Let me now if you find something strange or just gets
a clever idea...
Get the latest version at
http://www.codeproject.com/file/textfiledocument.asp
Version 1.22 - 21 May 2005
! Reading a line before reading everything could add an
extra line break.
! A member variable wasn't always initialized, could cause
problems when reading single lines.
! A smarter/easier algorithm is used when reading single lines.
Version 1.21 - 10 Apr 2005
! Fix by sammyc: If it was not possible to open a file in techlevel 1,
IsOpen returned a bad result.
Version 1.20 - 15 Jan 2005
! Fixed some problems when converting multi-byte string to Unicode,
and vice versa.
+ Improved conversion routines.
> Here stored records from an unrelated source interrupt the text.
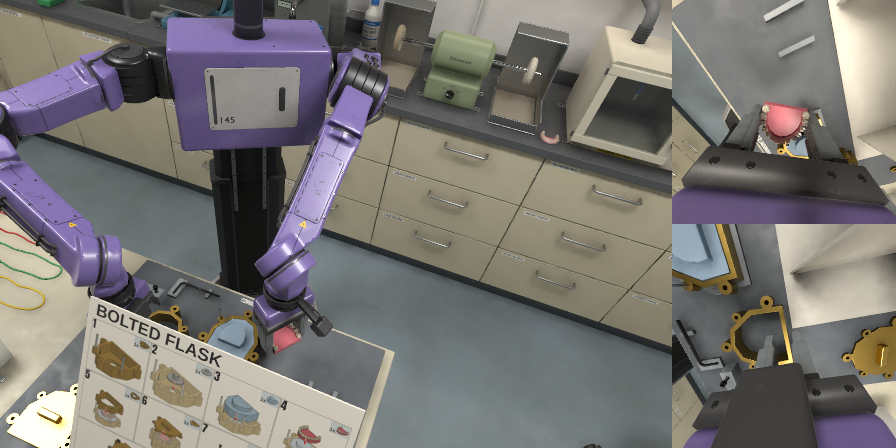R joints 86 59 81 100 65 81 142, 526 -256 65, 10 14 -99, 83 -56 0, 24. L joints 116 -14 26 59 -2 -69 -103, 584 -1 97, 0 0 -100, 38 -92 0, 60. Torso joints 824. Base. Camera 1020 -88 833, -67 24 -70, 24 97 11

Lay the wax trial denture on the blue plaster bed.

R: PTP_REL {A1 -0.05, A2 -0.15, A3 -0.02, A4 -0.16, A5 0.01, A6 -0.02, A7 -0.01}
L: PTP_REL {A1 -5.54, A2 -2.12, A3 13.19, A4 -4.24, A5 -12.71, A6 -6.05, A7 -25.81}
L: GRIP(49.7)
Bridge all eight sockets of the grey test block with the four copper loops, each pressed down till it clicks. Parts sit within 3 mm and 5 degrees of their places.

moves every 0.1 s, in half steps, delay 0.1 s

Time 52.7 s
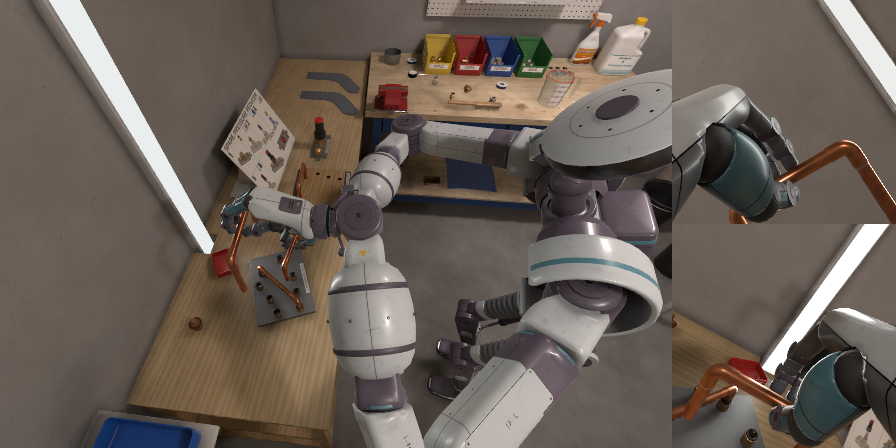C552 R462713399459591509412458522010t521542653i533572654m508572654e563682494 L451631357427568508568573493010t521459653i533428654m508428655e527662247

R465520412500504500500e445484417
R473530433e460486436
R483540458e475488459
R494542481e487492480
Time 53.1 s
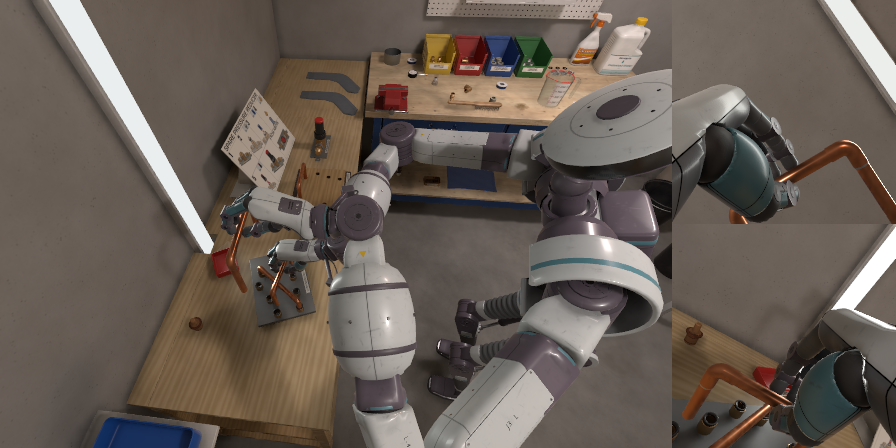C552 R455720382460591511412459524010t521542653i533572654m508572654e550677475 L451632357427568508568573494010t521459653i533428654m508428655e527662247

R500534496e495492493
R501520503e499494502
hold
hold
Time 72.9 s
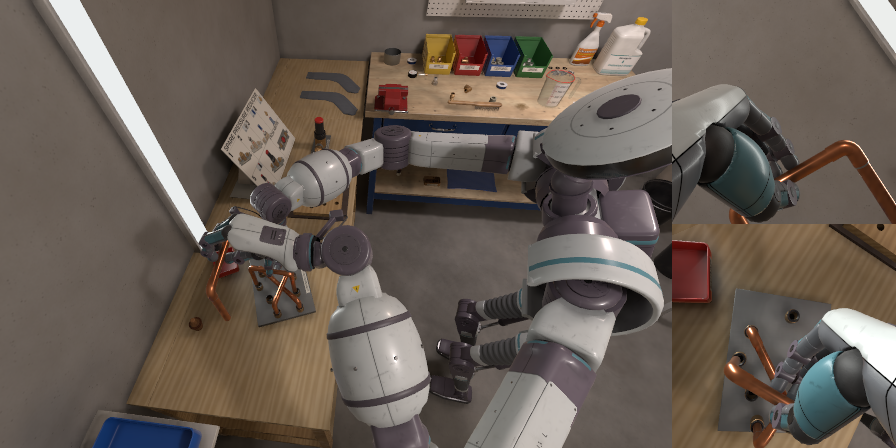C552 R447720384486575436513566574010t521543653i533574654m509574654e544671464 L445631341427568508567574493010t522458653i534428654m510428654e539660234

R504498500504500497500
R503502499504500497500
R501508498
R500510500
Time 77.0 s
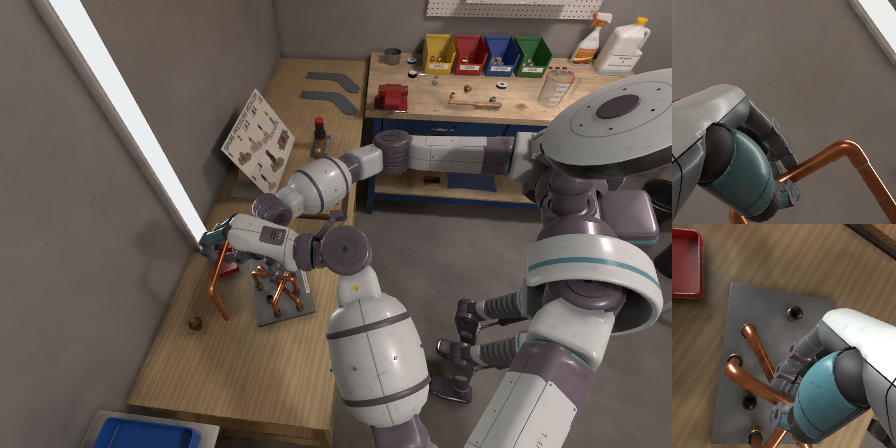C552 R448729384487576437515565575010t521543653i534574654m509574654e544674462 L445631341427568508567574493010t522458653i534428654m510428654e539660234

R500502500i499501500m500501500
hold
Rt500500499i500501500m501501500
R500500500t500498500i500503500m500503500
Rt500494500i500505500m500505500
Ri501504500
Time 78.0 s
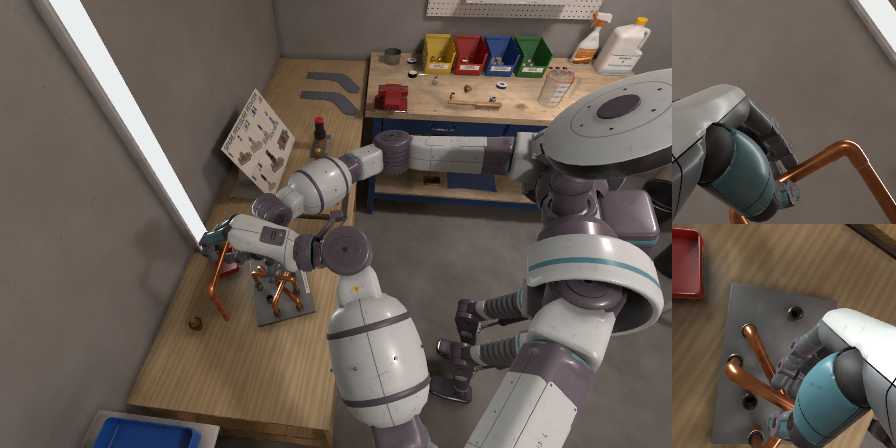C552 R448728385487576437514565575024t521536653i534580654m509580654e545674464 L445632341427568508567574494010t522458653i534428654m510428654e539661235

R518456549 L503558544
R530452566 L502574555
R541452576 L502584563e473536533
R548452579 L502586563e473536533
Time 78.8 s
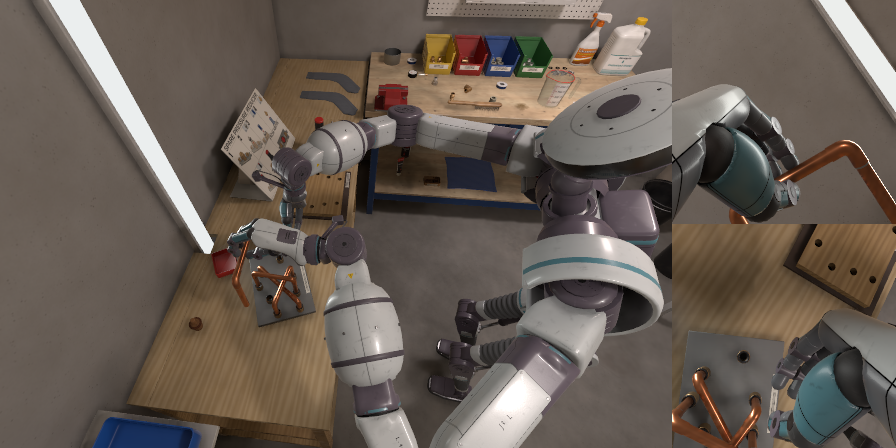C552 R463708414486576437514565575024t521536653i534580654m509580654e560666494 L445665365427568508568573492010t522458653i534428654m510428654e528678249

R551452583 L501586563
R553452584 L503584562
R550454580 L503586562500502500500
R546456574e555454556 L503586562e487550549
It's now possible to define
which code-page to use.
+ It's now possible to set which character to use when it's
not possible to convert an Unicode character to an multi-byte character.
+ It's now possible to see if data was lost during conversion.
+ Better support for other platforms, it's no longer necessary to use
MFC in Windows.
! Reading very small files (1 byte) failed.
Version 1.13 - 26 Dec 2004
! Fixes by drinktea:
! If a text file begun with an empty line, the file
wasn't read correctly (first empty line was ignored).
! Fixes in CharToWstring and WcharToString.
Version 1.12 - 17 Oct 2004
+ Minor memory leak when open file failed, fixed.
Version 1.11 - 28 Aug 2004
! Calling WriteEndl() when writing an ASCII file could make
the file incorrectly written. Fixed.
+ ASCII files is written faster.
Version 1.10 - 13 Aug 2004
Sorry about the quick update.
+ Improved performance (much faster now, but code is more complicated :-/).
+ Buffer is used when writing files.
+ Buffer is used in non-mfc compilers
Version 1.0 - 12 Aug 2004
Initial version.
PEK
*/
/*
If you are creating a console project that doesn't support
MFC in Visual Studio, you will probably need to define
techlevel to 0:
#define PEK_TX_TECHLEVEL 0
In other cases it usually not necessary to define which "tech-level"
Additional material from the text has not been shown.